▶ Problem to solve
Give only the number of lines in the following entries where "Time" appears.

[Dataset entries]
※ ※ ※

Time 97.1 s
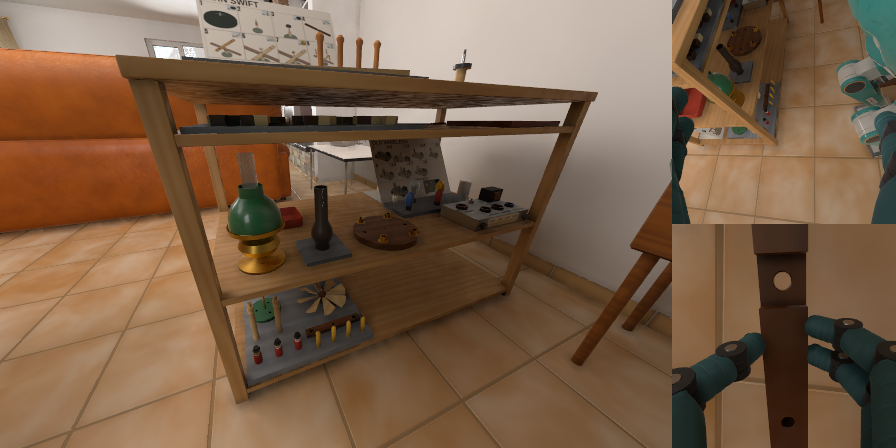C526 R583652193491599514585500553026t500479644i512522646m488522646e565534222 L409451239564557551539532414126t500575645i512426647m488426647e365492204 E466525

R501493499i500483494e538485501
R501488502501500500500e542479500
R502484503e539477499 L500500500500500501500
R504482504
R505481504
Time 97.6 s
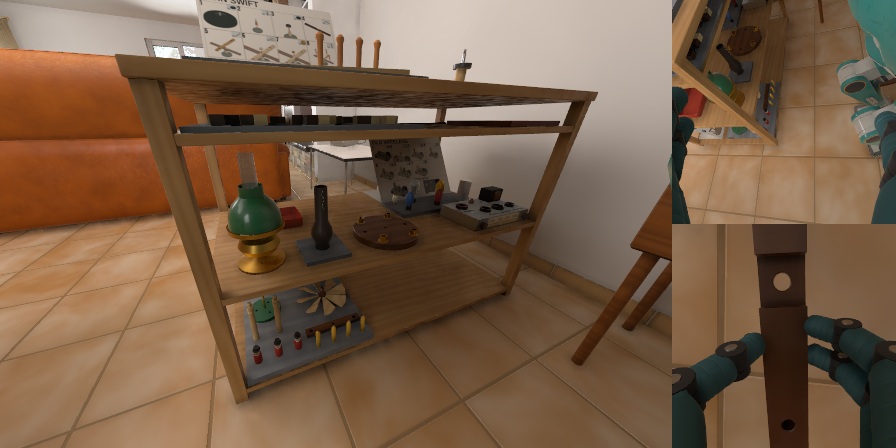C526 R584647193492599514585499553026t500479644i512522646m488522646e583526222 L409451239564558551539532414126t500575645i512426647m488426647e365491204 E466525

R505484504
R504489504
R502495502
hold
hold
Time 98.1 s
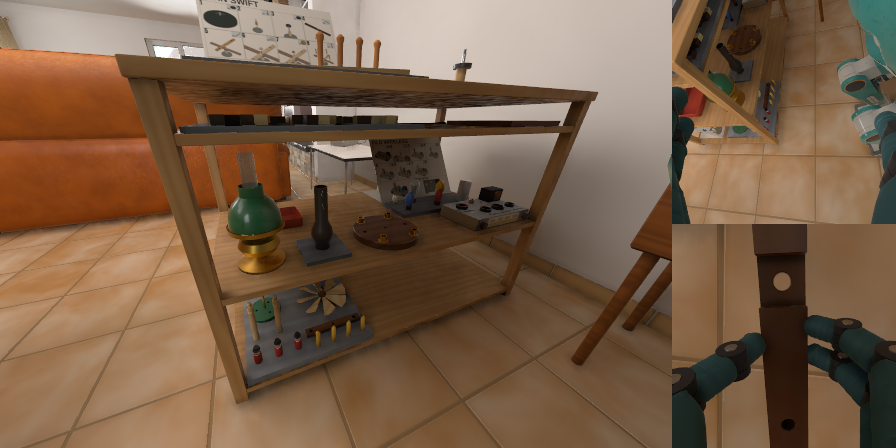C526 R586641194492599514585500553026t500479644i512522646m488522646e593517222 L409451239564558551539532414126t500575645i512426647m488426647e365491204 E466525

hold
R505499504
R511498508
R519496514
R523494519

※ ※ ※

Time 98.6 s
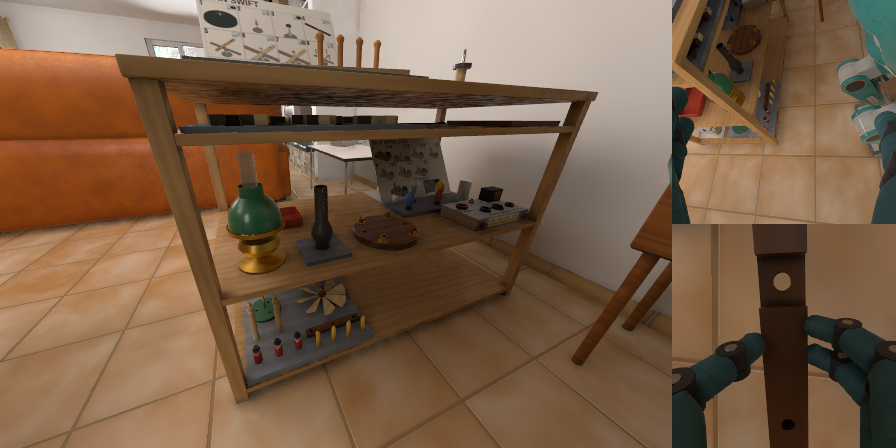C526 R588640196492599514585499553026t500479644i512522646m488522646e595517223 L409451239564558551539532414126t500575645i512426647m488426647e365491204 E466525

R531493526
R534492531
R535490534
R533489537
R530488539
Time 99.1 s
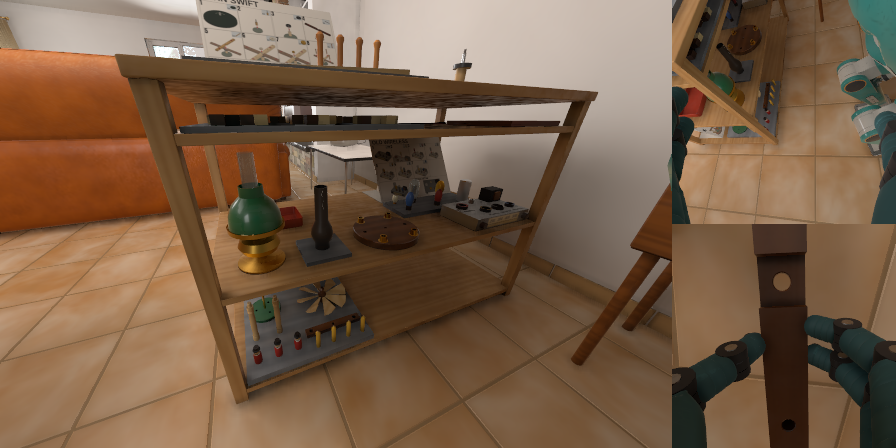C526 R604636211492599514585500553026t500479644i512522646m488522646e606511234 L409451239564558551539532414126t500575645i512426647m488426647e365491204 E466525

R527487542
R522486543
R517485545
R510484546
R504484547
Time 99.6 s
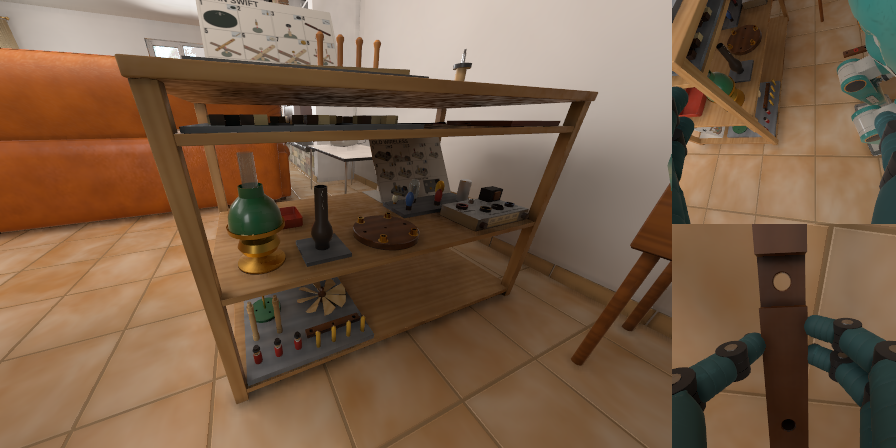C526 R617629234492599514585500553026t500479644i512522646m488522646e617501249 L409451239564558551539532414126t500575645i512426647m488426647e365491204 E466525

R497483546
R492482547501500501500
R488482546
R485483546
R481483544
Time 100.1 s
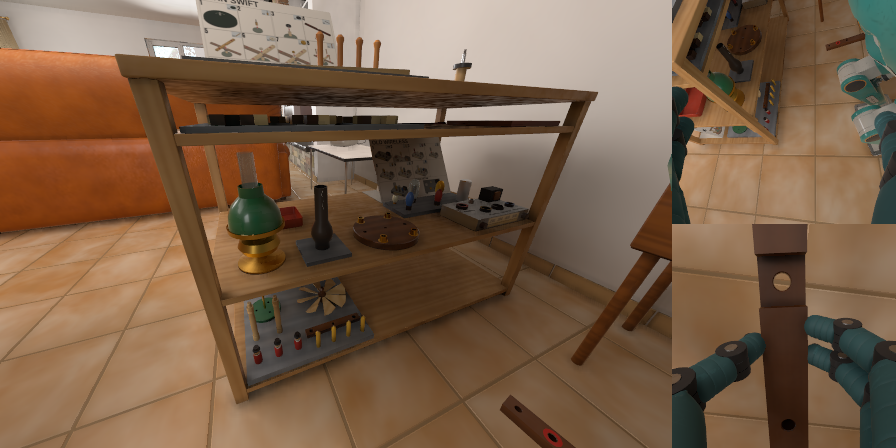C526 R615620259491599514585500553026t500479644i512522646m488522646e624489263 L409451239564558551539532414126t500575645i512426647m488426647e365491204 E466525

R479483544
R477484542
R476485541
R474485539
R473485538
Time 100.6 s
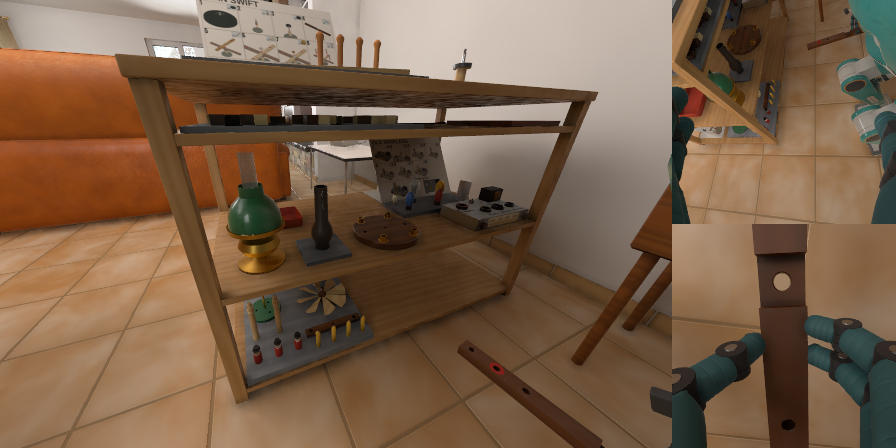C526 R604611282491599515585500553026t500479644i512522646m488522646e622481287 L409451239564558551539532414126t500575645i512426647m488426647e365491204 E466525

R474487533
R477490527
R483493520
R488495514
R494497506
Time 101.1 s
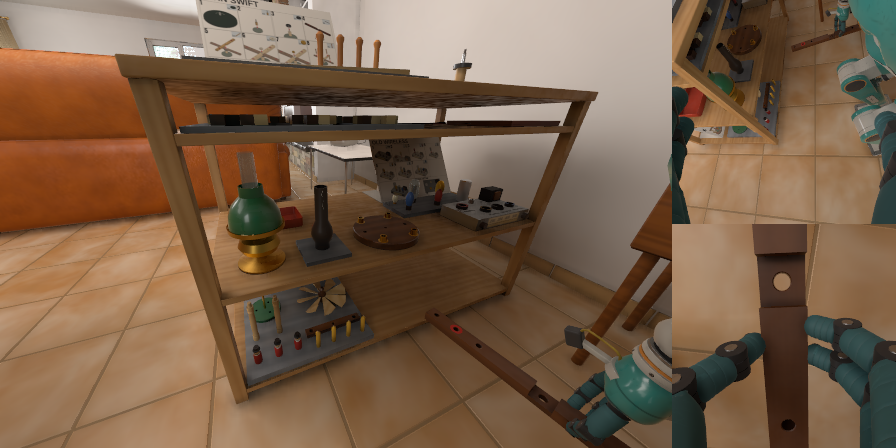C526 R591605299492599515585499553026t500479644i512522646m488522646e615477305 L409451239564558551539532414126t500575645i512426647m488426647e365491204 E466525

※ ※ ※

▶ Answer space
9